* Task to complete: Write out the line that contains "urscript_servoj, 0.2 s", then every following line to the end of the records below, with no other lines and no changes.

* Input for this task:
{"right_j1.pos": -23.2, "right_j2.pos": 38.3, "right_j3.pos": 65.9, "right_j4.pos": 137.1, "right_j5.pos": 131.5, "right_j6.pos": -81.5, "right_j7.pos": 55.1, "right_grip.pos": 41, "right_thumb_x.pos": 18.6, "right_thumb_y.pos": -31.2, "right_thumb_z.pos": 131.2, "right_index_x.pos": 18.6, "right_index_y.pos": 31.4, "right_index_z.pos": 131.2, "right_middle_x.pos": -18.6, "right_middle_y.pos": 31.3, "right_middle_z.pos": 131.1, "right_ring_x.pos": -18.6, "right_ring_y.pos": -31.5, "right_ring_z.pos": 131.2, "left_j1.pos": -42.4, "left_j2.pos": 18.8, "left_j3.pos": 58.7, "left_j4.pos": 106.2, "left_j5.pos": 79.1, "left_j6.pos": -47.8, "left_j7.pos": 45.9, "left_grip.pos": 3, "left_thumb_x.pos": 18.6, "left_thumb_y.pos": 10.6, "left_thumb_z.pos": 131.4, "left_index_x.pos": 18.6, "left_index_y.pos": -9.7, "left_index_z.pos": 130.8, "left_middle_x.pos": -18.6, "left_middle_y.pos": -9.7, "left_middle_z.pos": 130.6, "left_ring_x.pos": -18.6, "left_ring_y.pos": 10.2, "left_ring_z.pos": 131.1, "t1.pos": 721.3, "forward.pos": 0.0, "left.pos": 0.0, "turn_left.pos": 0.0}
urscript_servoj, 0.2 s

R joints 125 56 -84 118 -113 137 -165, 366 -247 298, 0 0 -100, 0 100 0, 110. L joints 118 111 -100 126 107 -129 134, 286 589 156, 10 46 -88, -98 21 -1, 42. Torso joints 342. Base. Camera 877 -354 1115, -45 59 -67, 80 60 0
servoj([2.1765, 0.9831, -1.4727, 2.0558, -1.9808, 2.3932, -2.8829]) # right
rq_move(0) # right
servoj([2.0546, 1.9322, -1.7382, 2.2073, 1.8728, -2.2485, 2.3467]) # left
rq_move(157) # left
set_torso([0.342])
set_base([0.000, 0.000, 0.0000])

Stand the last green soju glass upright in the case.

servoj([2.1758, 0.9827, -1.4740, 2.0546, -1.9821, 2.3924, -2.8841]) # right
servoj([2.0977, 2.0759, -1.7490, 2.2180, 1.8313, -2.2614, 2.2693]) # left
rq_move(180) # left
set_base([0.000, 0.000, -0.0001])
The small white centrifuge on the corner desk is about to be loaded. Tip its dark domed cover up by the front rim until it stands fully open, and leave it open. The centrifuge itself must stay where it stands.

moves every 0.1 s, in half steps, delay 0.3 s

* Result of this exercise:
urscript_servoj, 0.2 s

R joints 125 56 -84 118 -113 137 -165, 366 -247 298, 0 0 -100, 0 100 0, 110. L joints 118 111 -100 126 107 -129 134, 286 589 156, 10 46 -88, -98 21 -1, 42. Torso joints 342. Base. Camera 877 -354 1115, -45 59 -67, 80 60 0
servoj([2.1765, 0.9831, -1.4727, 2.0558, -1.9808, 2.3932, -2.8829]) # right
rq_move(0) # right
servoj([2.0546, 1.9322, -1.7382, 2.2073, 1.8728, -2.2485, 2.3467]) # left
rq_move(157) # left
set_torso([0.342])
set_base([0.000, 0.000, 0.0000])

Stand the last green soju glass upright in the case.

servoj([2.1758, 0.9827, -1.4740, 2.0546, -1.9821, 2.3924, -2.8841]) # right
servoj([2.0977, 2.0759, -1.7490, 2.2180, 1.8313, -2.2614, 2.2693]) # left
rq_move(180) # left
set_base([0.000, 0.000, -0.0001])
The small white centrifuge on the corner desk is about to be loaded. Tip its dark domed cover up by the front rim until it stands fully open, and leave it open. The centrifuge itself must stay where it stands.

moves every 0.1 s, in half steps, delay 0.3 s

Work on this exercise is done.